El 'yihab' y otros fanatismos
Primero en Cataluña, después en Ceuta, el problema del velo islámico en la escuela pública ha saltado de nuevo a la opinión pública. En ambos casos, las autoridades correspondientes han zanjado la polémica obligando a los centros a admitir a las escolares tocadas con la yihab. El argumento ha sido el mismo en ambos casos: supuestamente, el artículo 27 de la Constitución da primacía al derecho a la educación sobre cualquier otro interés.
Actualizado:Y sin embargo el velo, como cualquier identificación religiosa o política que produzca discriminación, tiene que ser proscrito en la escuela pública. Sin alardes, pero con rotundidad y exhibiendo en todo caso el abanico argumental que sostiene semejante actitud. Las razones no son difíciles de entender.

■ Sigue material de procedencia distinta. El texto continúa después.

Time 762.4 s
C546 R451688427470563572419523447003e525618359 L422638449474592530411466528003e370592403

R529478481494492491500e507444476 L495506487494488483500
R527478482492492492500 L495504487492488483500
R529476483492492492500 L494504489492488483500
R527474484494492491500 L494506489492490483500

El uso del velo no es, evidentemente, una inclinación infantil. Y los adultos que imponen a sus vástagos femeninos esta prenda y pretenden que la luzcan llamativamente en los escenarios del proceso educativo no tienen un afán inocente: hacen reivindicación pública de unas creencias religiosas que minusvaloran y postergan a la mujer. En el ámbito sociocultural islámico en que el velo está incuestionablemente implantado, la mujer está sometida por completo al hombre, e incluso en ciertas zonas ideológicas de especial fanatismo se la somete cruelmente a la ablación de clítoris para que no experimente placer alguno en las relaciones sexuales con el varón.

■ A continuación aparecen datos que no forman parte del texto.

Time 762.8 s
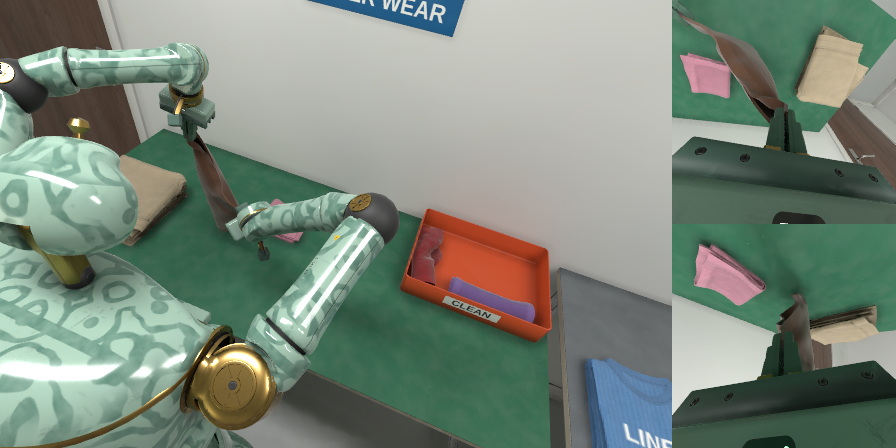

El Estado español es laico. Y eso no significa que sea antirreligioso, sino que la religión pertenece al ámbito de las creencias privadas, de forma que ninguna religión es oficial y todas pueden ser libérrimamente abrazadas y practicadas, siempre que no interfieran con las leyes que aseguran la libertad y la igualdad de todos. Así las cosas, quienes abracen el Islam deberán saber que aquellas expansiones que supongan una discriminación exótica y objetiva están vedadas. Obviamente, detrás de este dilema está la ya vieja y agotadora cuestión del multiculturalismo, que tan magníficamente ha resuelto el politólogo Giovanni Sartori. Resumidamente, el ensayista italiano sostiene la tesis de que, ante la pluralidad cultural de nuestras sociedades impregnadas de inmigrantes, no cabe afirmar que todas las culturas son iguales, y que, por lo tanto, es idéntico el derecho de todas ellas a imponerse sobre las demás. Una simple y liviana reflexión nos convencerá de que hay culturas más evolucionadas y refinadas que otras, de forma que por grande que sea el ejercicio de tolerancia que hagamos los occidentales, no tenemos por qué plegarnos a universos culturales que todavía están lastrados por la superstición, la discriminación de la mujer o la homofobia, o que aún se mantienen vinculadas internamente a formas primitivas del Derecho.
Los responsables ministeriales o autonómicos de la Educación en España sostienen que no es preciso regular el velo en normas positivas porque los conflictos que aparecen se resuelven con «naturalidad». Algunos pensamos en cambio que en un país tan proclive a la «legiferación» que denunció Unamuno debería fijar estos principios para que no haya lugar a equívocos.
Por consiguiente -y hay que decirlo con paladina claridad-, estos inmigrantes que no están dispuestos a que sus hijos se asimilen a la sociedad en la que viven y pretenden imponer signos identitarios propios harán muy bien en regresar a sus países de origen, de donde nunca debieron marcharse. La nuestra es una cultura mestiza, pero muy evolucionada, que no va a renunciar a sus conquistas convivenciales por la presión de unos cuantos iluminados.